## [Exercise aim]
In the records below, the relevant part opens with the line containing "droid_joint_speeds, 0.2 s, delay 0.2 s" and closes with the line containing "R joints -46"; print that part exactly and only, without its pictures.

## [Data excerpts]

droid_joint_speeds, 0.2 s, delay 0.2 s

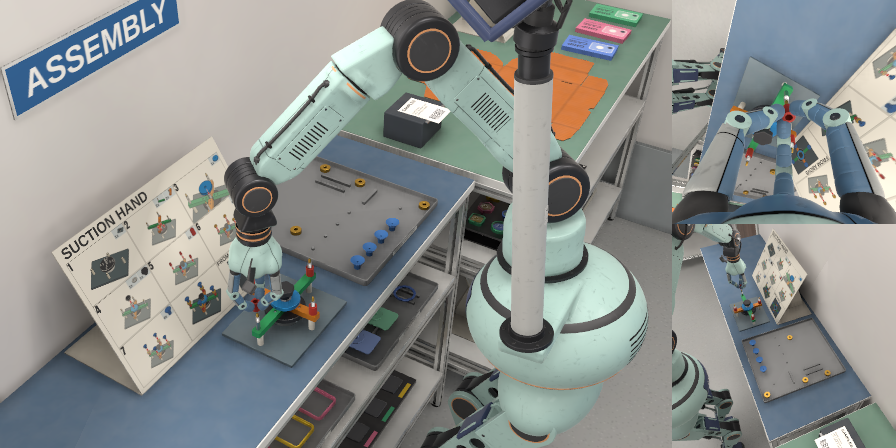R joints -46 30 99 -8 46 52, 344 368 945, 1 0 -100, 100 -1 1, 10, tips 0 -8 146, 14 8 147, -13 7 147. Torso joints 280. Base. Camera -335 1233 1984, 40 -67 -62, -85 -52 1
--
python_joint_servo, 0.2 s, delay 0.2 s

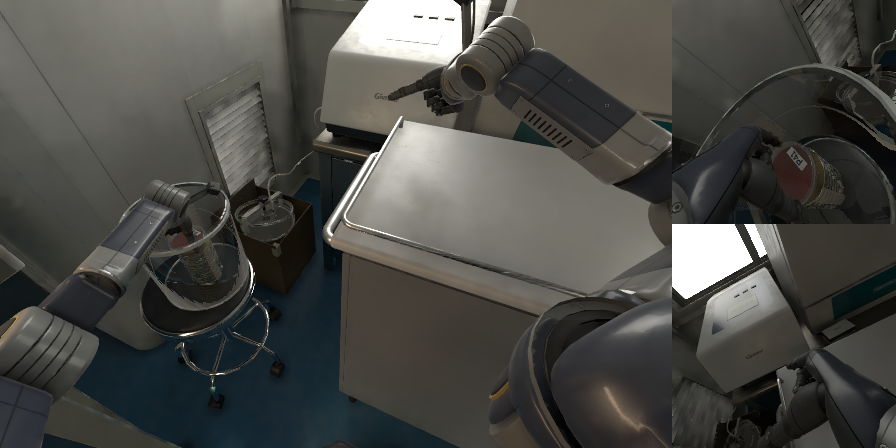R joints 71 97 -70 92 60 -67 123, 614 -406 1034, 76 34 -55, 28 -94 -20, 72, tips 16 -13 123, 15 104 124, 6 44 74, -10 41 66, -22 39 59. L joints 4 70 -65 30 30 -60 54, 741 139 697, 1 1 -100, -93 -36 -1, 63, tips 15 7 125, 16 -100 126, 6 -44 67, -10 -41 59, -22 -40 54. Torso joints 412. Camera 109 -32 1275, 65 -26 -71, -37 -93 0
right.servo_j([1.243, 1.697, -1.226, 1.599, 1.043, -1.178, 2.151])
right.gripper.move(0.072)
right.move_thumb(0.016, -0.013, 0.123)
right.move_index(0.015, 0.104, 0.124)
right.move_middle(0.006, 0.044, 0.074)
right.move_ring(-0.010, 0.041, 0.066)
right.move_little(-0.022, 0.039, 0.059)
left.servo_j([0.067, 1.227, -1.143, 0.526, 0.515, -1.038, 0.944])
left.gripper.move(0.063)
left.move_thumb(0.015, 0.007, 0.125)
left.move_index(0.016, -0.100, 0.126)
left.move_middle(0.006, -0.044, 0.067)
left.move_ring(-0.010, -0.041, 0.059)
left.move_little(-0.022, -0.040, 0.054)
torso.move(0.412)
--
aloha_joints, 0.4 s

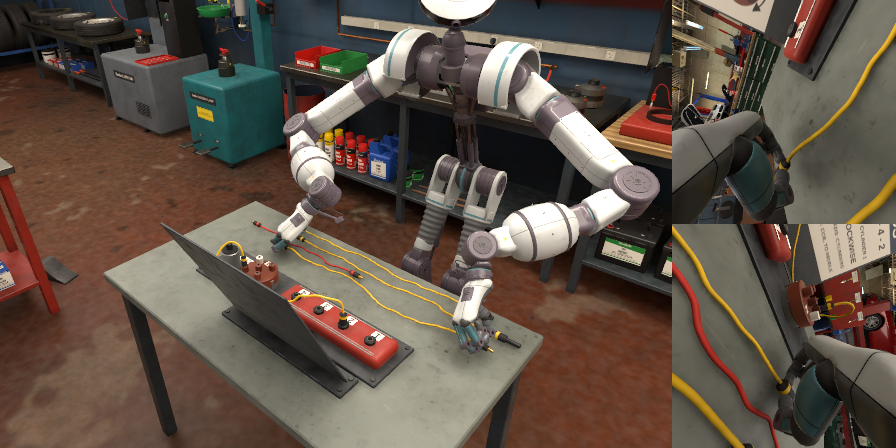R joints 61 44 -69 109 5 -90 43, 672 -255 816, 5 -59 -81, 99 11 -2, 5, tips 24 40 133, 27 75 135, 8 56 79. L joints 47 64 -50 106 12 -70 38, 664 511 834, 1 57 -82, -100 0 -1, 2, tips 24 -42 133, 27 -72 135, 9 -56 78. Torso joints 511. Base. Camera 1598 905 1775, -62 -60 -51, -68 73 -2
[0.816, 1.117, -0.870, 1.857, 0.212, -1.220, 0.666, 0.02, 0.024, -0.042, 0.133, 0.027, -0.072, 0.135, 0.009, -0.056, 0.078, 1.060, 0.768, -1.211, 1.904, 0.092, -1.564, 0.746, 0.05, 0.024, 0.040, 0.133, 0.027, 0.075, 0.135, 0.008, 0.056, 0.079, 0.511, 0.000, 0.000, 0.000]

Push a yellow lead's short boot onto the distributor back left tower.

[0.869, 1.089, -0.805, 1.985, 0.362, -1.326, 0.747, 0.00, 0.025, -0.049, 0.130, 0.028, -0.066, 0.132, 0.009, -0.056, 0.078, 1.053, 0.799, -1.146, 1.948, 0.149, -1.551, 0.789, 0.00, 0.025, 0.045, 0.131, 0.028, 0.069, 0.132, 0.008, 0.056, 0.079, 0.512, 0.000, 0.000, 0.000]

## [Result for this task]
droid_joint_speeds, 0.2 s, delay 0.2 s

R joints -46 30 99 -8 46 52, 344 368 945, 1 0 -100, 100 -1 1, 10, tips 0 -8 146, 14 8 147, -13 7 147. Torso joints 280. Base. Camera -335 1233 1984, 40 -67 -62, -85 -52 1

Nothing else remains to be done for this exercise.